MSE Cross-Entropy MAE Hinge KL Div Huber
1 What is a loss function in deep learning? ⚡ Easy
Answer: A loss function (cost/objective) quantifies the error between model predictions and true targets. Training minimizes this loss via gradient descent. Choice of loss depends on task: regression (L1, L2), classification (cross-entropy), ranking (hinge), etc.
ℒ(ŷ, y) : measure of "how wrong" the model is.
2 Compare MSE and MAE. When to use each? 📊 Medium
Answer: MSE = mean( (y-ŷ)² ), MAE = mean( |y-ŷ| ). MSE penalizes large errors more (squared), sensitive to outliers. MAE is robust to outliers. Use MSE when outliers are rare/need to be emphasized; MAE when robustness is needed. MSE gradient magnitude ∝ error, MAE gradient constant (±1).
MSE: smooth, convex
sensitive to outliers
3 Why use cross-entropy for classification, not MSE? 🔥 Hard
Answer: Cross-entropy with softmax/sigmoid gives stronger gradients when prediction is wrong. MSE + sigmoid saturates quickly – vanishing gradient. CE is also probabilistic (minimizes KL divergence), directly optimizes log-likelihood. CE is convex in parameters for linear models.
Binary CE: -[y log(p) + (1-y) log(1-p)] vs MSE: (y-p)²
4 Binary vs Categorical Cross-Entropy: difference? ⚡ Easy
Answer: Binary CE for 2 classes (single sigmoid output). Categorical CE for ≥3 classes (softmax output).
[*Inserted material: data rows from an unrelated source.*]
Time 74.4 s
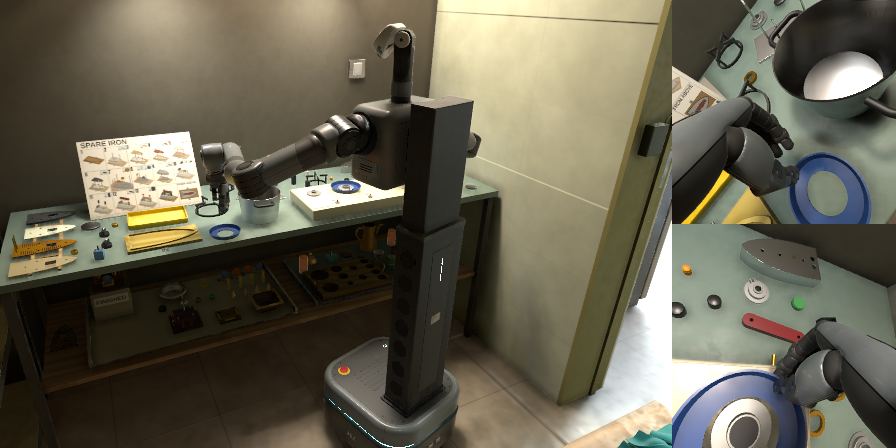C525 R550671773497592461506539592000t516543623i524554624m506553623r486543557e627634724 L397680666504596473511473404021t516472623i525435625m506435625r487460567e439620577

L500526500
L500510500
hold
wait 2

For multi-label (multiple binary tasks), use binary CE per output.
5 What is Hinge loss? Where is it used? 📊 Medium
Answer: Hinge: max(0, 1 - y·ŷ) for y ∈ {-1,1}. Used in SVMs and max-margin classifiers. Encourages correct classification with a margin. Not differentiable at margin; subgradient used. Less common in deep nets but used in Siamese nets (contrastive hinge).
L = Σ max(0, 1 - y_i * f(x_i))
6 Explain Huber loss. When is it useful? 🔥 Hard
Answer: Huber loss = MSE for small error, MAE for large error (quadratic near zero, linear otherwise). Smooth, less sensitive to outliers than MSE, differentiable. Used in robust regression (e.g., object detection bounding boxes – Smooth L1 is similar).
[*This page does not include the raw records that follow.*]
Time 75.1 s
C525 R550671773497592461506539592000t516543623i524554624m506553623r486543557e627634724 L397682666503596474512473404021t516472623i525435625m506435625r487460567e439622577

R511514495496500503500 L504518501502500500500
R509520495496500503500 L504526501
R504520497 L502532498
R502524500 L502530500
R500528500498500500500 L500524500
# Smooth L1 (similar to Huber)
if |x| < 1: 0.5 * x²  else |x| - 0.5
7 KL Divergence vs Cross-Entropy: relation? 🔥 Hard
Answer: Cross-Entropy = H(p,q) = H(p) + KL(p||q). Minimizing cross-entropy is equivalent to minimizing KL divergence if p is fixed (target distribution). In VAEs, we minimize KL(q(z|x) || p(z)) to regularize latent space.
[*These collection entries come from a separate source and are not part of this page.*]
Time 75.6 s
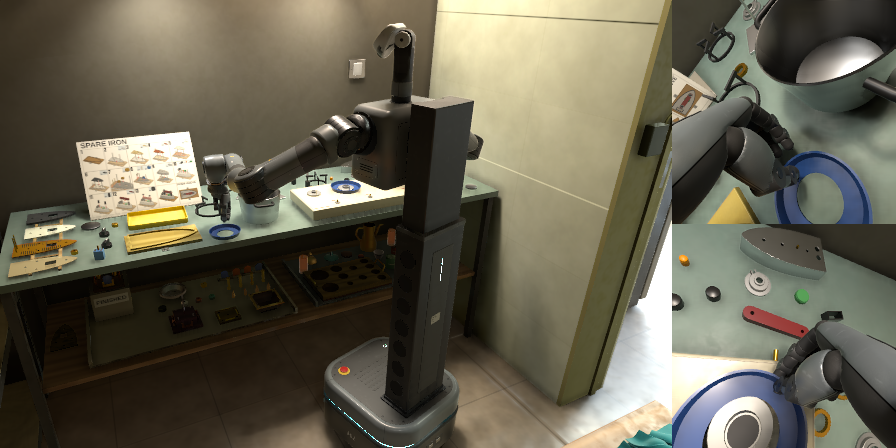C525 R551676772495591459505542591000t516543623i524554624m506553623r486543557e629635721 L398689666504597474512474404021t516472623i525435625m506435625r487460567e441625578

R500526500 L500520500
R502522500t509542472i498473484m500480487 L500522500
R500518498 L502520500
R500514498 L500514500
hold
8 What are Contrastive and Triplet losses? 🔥 Hard
Answer: Contrastive: pulls positive pairs together, pushes negative apart (margin). Triplet: anchor, positive, negative; loss = max(0, d(a,p) - d(a,n) + margin). Used in face recognition (FaceNet), siamese networks, self-supervised learning (SimCLR).
9 What is Focal Loss? Where is it used? 🔥 Hard
Answer: Focal loss = -(1-p_t)^γ * log(p_t). Modifies cross-entropy to down-weight easy examples, focus on hard misclassified. Solves class imbalance in object detection (RetinaNet). γ=2 common.
10 What is CTC loss? Why is it useful? 🔥 Hard
Answer: Connectionist Temporal Classification (CTC) aligns input sequences to output sequences without pre-alignment. Used in speech recognition, OCR. It sums probabilities over all possible alignments via dynamic programming.
11 Heuristics: choose L1, L2, or Huber for regression? 📊 Medium
Answer: L2 (MSE): default, but outlier-sensitive. L1 (MAE): robust, but slower convergence. Huber: best of both – quadratic for small errors, linear for large. Smooth L1 used in detectors.
12 Why is cross-entropy always ≥ 0? 📊 Medium
Answer: Cross-entropy = -Σ p(x) log q(x). Since p(x) ≤ 1 and log q(x) ≤ 0 (q(x) ≤ 1), product is negative; with minus sign becomes non-negative. Zero only if predictions exactly match targets.
13 Relation between perplexity and cross-entropy? 📊 Medium
Answer: Perplexity = 2^{H(p,q)} where H is cross-entropy (if using log base 2). It measures how "surprised" the model is. Lower perplexity = better language model.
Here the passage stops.